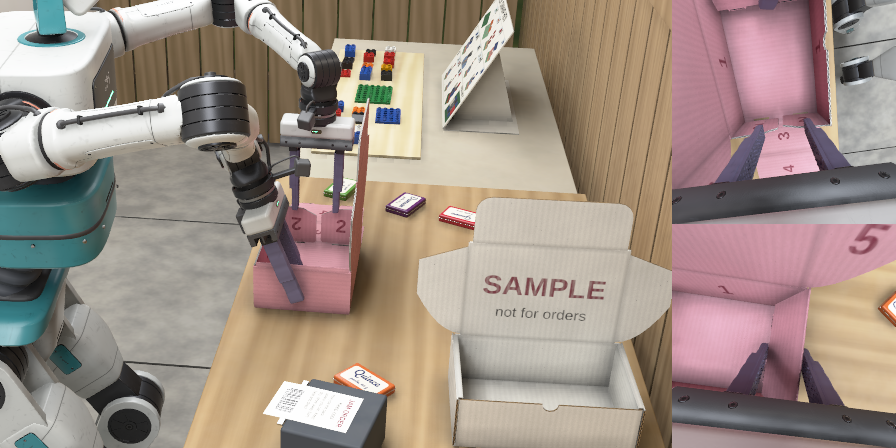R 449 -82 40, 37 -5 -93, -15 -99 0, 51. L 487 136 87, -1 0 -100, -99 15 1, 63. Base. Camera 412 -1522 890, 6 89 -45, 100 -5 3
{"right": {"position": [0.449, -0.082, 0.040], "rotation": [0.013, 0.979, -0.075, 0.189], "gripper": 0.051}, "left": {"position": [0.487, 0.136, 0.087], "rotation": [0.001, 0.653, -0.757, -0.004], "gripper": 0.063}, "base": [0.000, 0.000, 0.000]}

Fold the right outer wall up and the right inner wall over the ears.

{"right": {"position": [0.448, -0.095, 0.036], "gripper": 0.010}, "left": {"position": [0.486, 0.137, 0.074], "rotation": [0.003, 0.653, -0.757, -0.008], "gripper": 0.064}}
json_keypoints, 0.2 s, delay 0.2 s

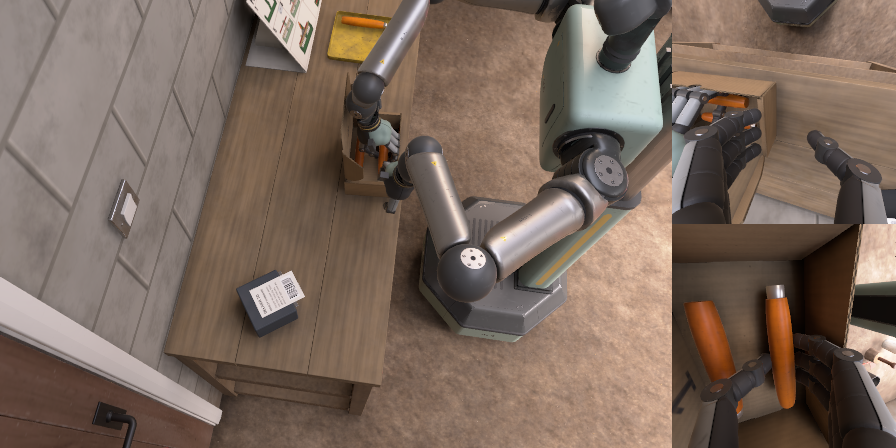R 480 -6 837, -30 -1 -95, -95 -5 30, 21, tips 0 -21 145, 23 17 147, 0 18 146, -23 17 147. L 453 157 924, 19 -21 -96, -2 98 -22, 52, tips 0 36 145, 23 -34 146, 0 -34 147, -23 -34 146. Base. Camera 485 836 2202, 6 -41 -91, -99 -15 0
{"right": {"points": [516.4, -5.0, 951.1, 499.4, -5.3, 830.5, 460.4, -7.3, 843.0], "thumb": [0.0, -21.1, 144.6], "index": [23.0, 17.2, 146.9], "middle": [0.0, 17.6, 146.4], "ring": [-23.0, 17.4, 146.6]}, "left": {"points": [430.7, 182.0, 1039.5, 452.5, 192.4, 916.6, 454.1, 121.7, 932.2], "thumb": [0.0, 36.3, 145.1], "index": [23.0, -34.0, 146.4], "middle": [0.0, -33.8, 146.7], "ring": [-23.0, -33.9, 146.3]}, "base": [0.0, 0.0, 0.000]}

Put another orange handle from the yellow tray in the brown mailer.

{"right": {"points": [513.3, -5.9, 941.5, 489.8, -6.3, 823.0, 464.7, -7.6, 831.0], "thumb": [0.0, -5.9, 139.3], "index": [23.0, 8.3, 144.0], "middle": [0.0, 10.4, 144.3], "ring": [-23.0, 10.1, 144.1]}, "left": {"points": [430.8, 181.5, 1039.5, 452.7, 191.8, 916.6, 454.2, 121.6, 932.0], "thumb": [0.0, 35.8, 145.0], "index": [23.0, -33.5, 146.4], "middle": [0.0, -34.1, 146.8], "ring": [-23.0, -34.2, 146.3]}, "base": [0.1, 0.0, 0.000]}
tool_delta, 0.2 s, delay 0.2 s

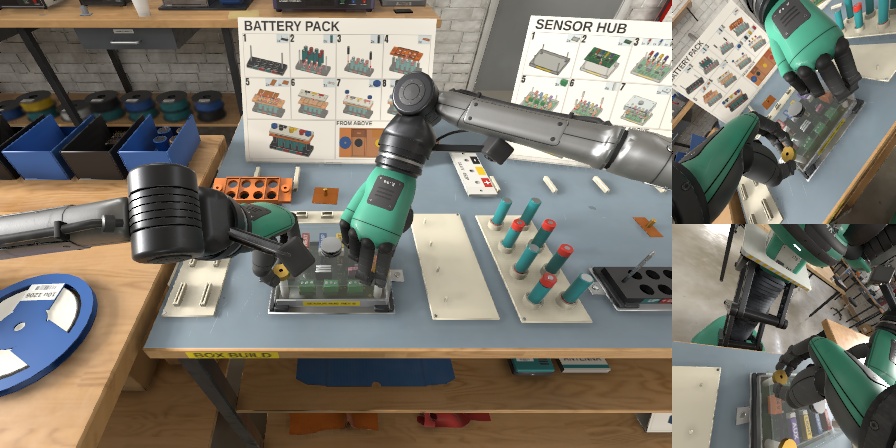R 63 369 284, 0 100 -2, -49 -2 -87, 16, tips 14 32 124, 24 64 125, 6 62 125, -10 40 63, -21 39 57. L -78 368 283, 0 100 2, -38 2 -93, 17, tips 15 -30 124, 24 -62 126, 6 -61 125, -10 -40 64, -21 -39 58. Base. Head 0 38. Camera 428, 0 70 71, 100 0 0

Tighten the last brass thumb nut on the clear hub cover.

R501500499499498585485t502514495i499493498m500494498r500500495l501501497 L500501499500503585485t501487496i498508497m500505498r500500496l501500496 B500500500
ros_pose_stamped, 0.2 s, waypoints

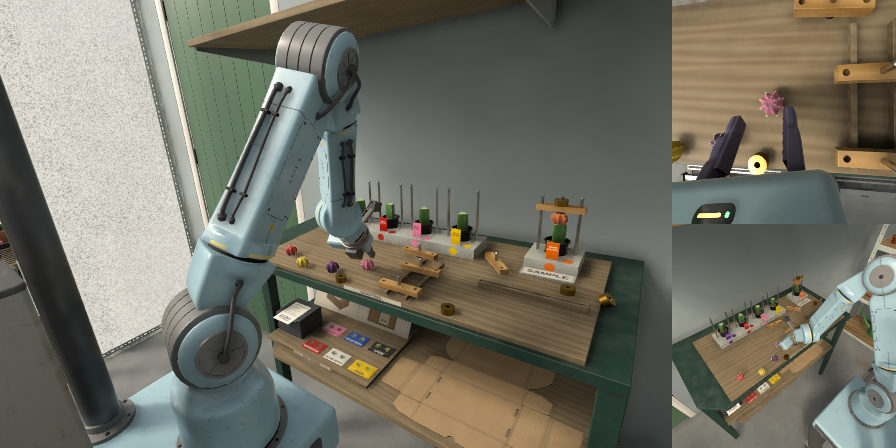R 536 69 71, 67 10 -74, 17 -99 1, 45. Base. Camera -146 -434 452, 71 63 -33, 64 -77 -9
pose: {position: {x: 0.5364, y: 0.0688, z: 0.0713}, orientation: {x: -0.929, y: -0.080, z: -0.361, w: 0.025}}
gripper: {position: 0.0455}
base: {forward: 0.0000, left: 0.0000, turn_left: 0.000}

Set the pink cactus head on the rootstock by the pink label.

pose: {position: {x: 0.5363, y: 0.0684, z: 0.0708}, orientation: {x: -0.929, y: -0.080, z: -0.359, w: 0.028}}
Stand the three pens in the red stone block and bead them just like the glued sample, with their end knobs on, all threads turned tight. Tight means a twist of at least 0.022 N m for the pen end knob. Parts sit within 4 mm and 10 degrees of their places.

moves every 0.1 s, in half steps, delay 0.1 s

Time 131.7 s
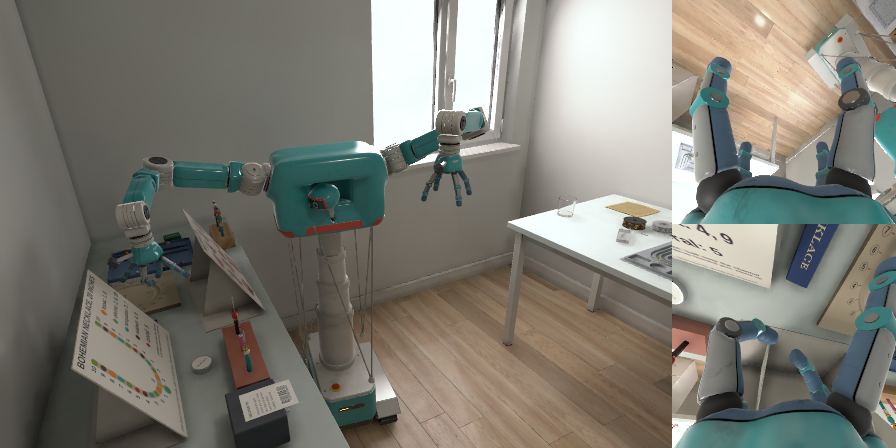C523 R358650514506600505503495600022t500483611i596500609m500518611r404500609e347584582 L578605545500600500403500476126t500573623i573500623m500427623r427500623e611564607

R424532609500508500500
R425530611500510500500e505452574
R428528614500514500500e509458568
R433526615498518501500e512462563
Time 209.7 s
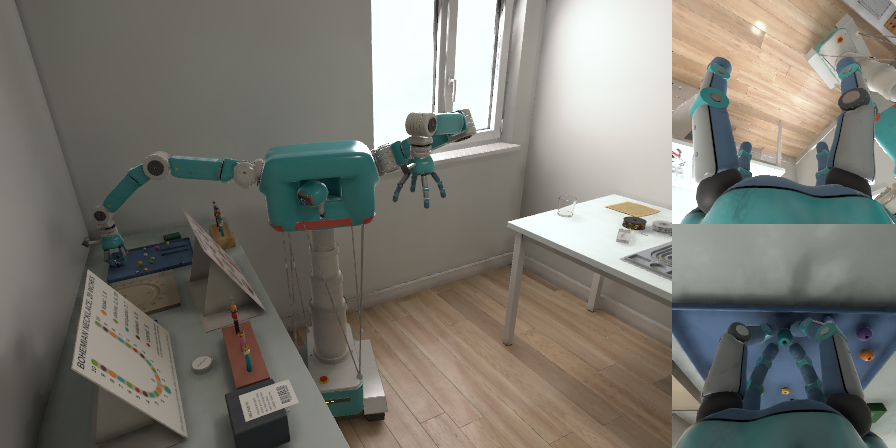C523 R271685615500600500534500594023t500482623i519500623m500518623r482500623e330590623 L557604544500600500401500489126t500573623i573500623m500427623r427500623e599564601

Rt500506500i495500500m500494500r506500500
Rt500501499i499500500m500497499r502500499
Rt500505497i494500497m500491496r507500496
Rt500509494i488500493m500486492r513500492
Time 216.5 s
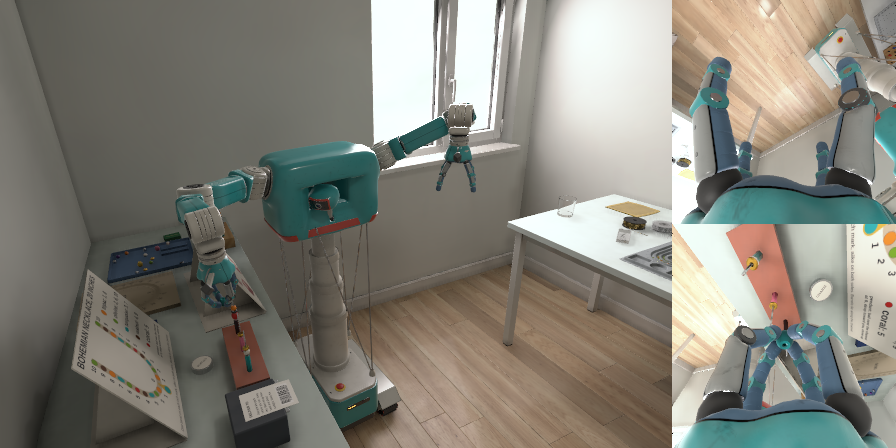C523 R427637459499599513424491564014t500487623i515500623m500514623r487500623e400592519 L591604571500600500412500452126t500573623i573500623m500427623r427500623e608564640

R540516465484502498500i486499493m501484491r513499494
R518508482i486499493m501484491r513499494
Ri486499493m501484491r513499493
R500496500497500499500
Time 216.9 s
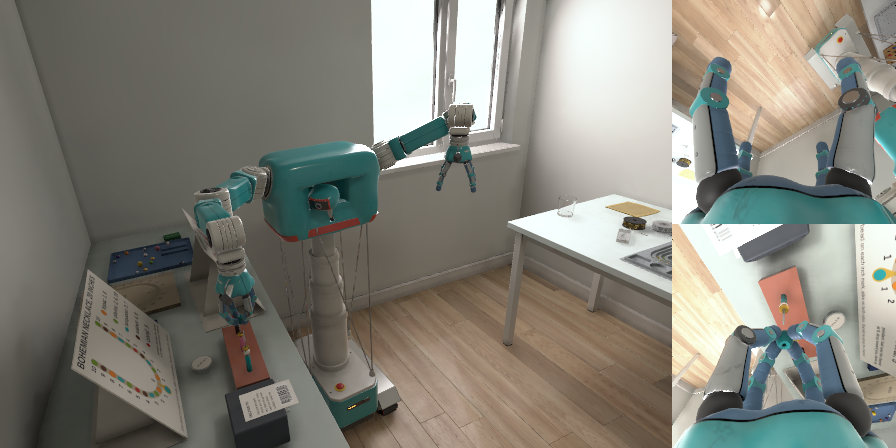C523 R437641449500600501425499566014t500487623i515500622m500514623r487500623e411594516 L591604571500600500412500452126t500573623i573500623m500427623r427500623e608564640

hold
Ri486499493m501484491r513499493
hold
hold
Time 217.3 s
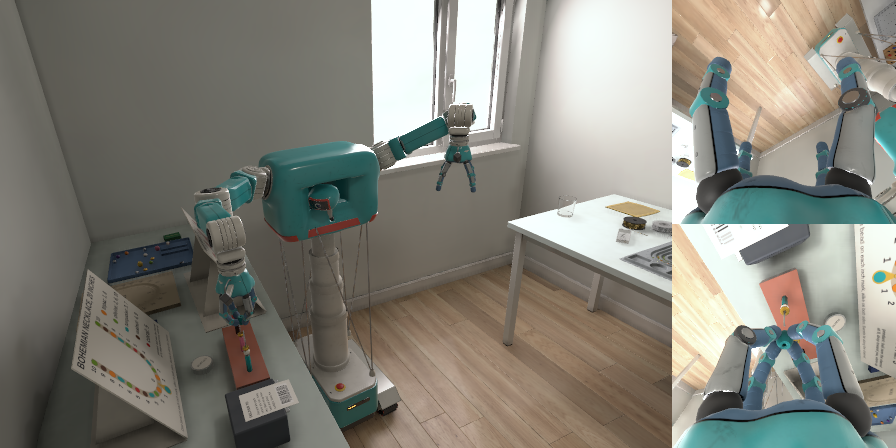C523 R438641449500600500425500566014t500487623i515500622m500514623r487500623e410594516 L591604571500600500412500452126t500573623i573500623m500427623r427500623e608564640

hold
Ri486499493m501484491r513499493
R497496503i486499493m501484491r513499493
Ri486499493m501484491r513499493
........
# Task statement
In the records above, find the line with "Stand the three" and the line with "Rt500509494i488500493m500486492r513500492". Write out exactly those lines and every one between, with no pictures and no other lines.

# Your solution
Stand the three pens in the red stone block and bead them just like the glued sample, with their end knobs on, all threads turned tight. Tight means a twist of at least 0.022 N m for the pen end knob. Parts sit within 4 mm and 10 degrees of their places.

moves every 0.1 s, in half steps, delay 0.1 s

Time 131.7 s
C523 R358650514506600505503495600022t500483611i596500609m500518611r404500609e347584582 L578605545500600500403500476126t500573623i573500623m500427623r427500623e611564607

R424532609500508500500
R425530611500510500500e505452574
R428528614500514500500e509458568
R433526615498518501500e512462563
Time 209.7 s
C523 R271685615500600500534500594023t500482623i519500623m500518623r482500623e330590623 L557604544500600500401500489126t500573623i573500623m500427623r427500623e599564601

Rt500506500i495500500m500494500r506500500
Rt500501499i499500500m500497499r502500499
Rt500505497i494500497m500491496r507500496
Rt500509494i488500493m500486492r513500492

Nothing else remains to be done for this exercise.